86 В отношении силы и быстроты, я думаю, этого положения не будет оспаривать никто, кто хотя бы однажды бегло читал Гомера. Но, может быть, не всякому придут на память примеры, из которых ясно, что Гомер также приписывал своим богам размеры, намного превосходящие обычные человеческие.

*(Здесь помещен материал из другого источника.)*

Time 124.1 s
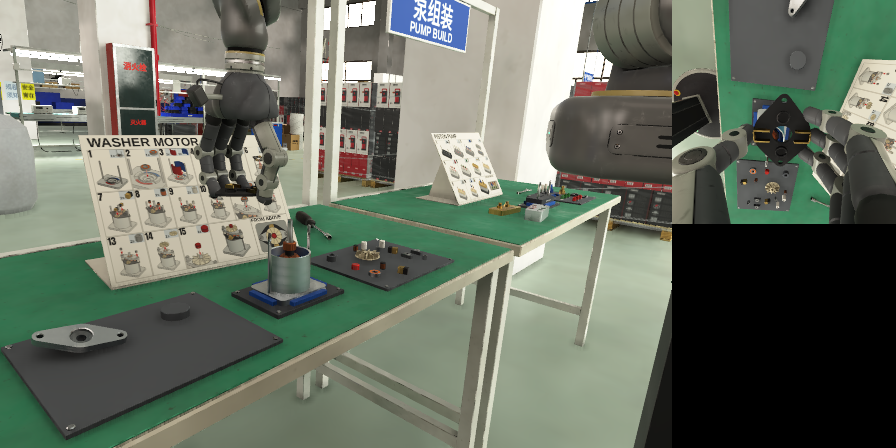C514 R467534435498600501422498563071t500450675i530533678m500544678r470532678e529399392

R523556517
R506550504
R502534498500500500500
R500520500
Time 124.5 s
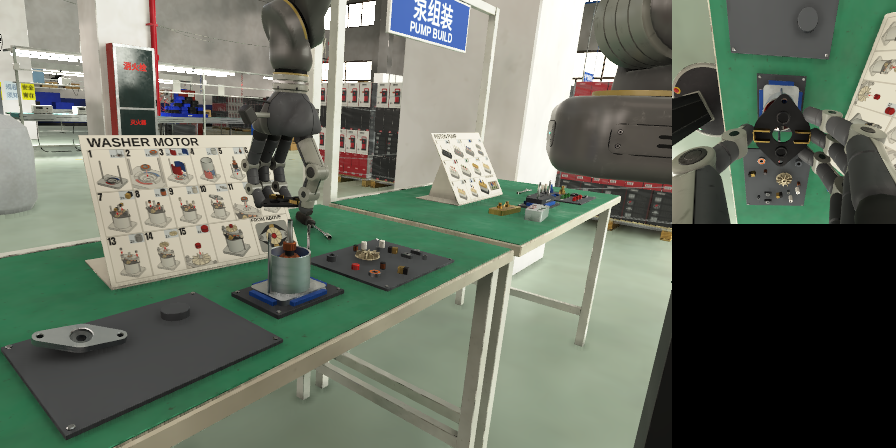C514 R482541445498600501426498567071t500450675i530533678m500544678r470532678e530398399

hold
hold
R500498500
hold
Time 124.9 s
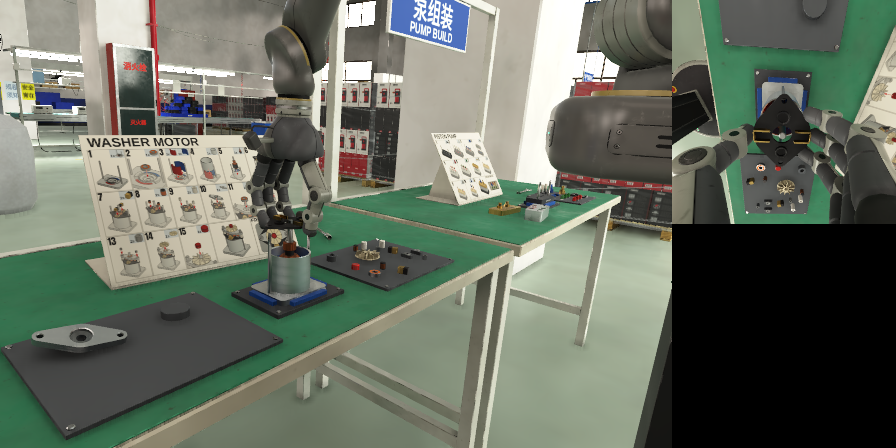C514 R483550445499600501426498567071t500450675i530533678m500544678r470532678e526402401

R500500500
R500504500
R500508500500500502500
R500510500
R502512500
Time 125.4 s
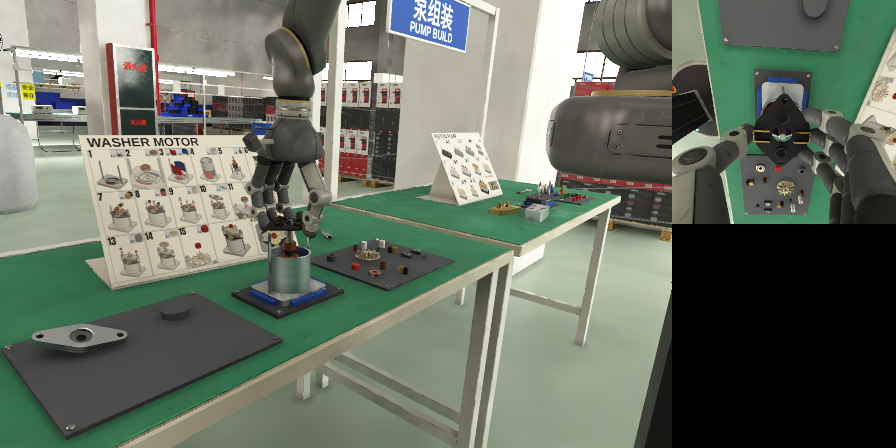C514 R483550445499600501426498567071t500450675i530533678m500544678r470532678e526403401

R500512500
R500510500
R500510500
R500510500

Я укажу в доказательство этого, кроме приведенного уже места о брошенном наземь Марсе, покрывшем семь десятин, на шлем Минервы («Витязей ста городов этот шлем золотой покрывал бы» – «Илиада», V, 744), под которым могло бы укрыться столько воинов, сколько могут выставить в походе сто городов; на шаги Нептуна («Илиада», XIII, 20) или в особенности на те строки в описании щита, где Марс и Минерва ведут войска осажденного города («Илиада», XVIII, 516 – 519):

...Вождями их идут Арей и Паллада.
Оба златые, одетые оба златою одеждой;
Вид их прекрасен, в доспехах величествен, сущие
боги!
Всем отличны они; человеки далеко их ниже.

Даже толкователи Гомера, как древние, так и новейшие, по-видимому, не всегда помнят о необыкновенной величине его богов, что ясно видно из смягчающих объяснений, которые они считают необходимым давать по поводу величины шлема Минервы (см. в издании Гомера Кларка-Эрнести приведенное место). Но очень много теряется в величественности, если представлять себе богов Гомера всегда такой величины, какую им по необходимости придают на полотне, когда изображают их в окружении смертных. Если, однако, живописи не дано воспроизводить их необыкновенные размеры, то скульптуре это до известной степени доступно, и я убежден, что древние ваятели заимствовали у Гомера не только манеру изображения богов вообще, но и колоссальный размер, который свойствен иногда их статуям (Геродот, кн. II, с. 130, по изд. Весселинга). Соображения о колоссальном вообще и о том, почему оно в ваянии имеет большое применение, а в живописи никакого, я откладываю на будущее.